Barringtonia pendula

Scientific classification
- Kingdom: Plantae
- Clade: Tracheophytes
- Clade: Angiosperms
- Clade: Eudicots
- Clade: Asterids
- Order: Ericales
- Family: Lecythidaceae
- Genus: Barringtonia
- Species: B. pendula
- Binomial name: Barringtonia pendula (Griff.) Kurz
- Synonyms: Barringtonia musiformis King; Barringtonia yunnanensis Hu; Careya pendula Griff.; Doxomma pendulum (Griff.) Miers;

= Barringtonia pendula =

- Genus: Barringtonia
- Species: pendula
- Authority: (Griff.) Kurz
- Synonyms: Barringtonia musiformis , Barringtonia yunnanensis , Careya pendula , Doxomma pendulum

Species of tree

Barringtonia pendula grows as a tree up to 47 m tall, with a trunk diameter of up to 90 cm. The bark is reddish brown.

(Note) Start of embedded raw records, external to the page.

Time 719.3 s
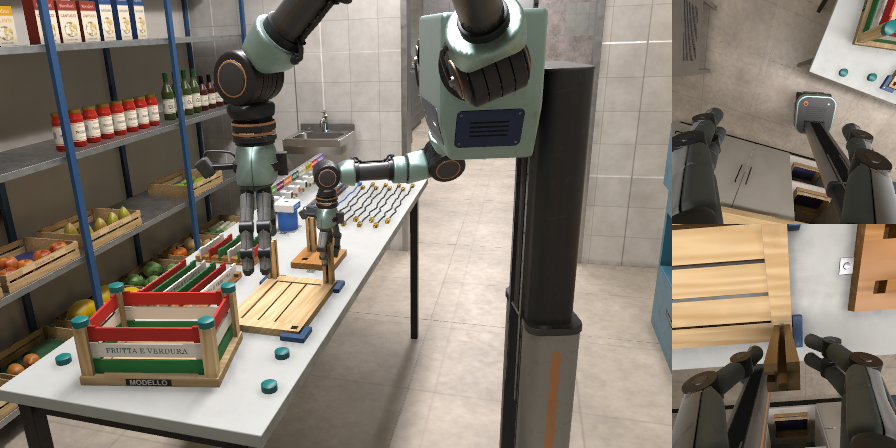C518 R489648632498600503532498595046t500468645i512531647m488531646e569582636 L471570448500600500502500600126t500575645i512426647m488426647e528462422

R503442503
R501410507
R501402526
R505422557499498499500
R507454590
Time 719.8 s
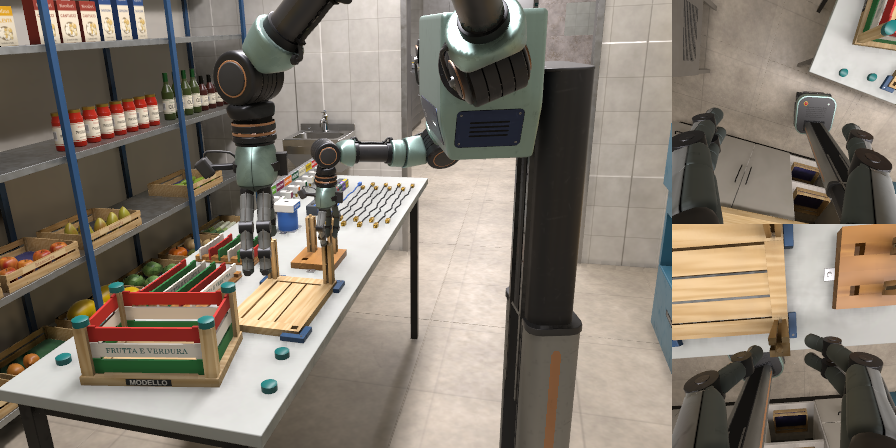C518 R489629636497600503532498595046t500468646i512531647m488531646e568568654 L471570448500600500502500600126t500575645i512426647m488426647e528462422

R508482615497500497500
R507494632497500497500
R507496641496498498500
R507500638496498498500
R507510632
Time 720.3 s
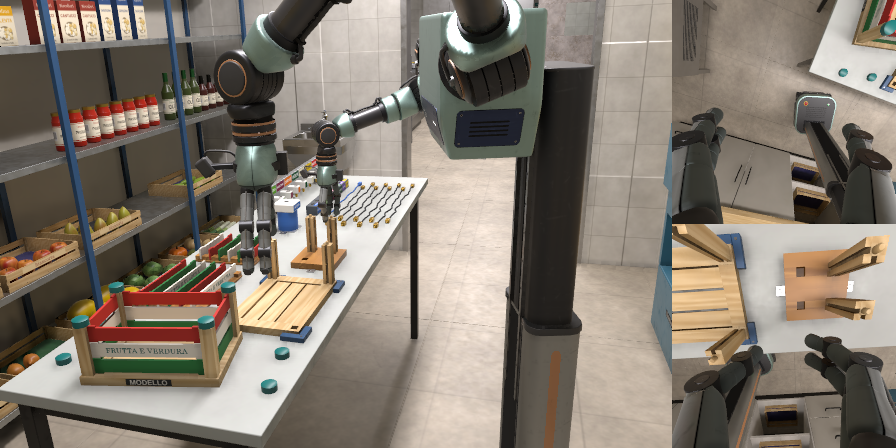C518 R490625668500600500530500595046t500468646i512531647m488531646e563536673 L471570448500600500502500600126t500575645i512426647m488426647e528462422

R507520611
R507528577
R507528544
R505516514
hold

The fruits are ovoid or musiform (banana-shaped), up to 15 cm long. The specific epithet pendula is from the Latin meaning 'dangling', referring to the inflorescence. Its habitat is dipterocarp forest from sea-level to 1200 m altitude. B. pendula is found in China, Burma, Thailand, Sumatra, Peninsular Malaysia and Borneo.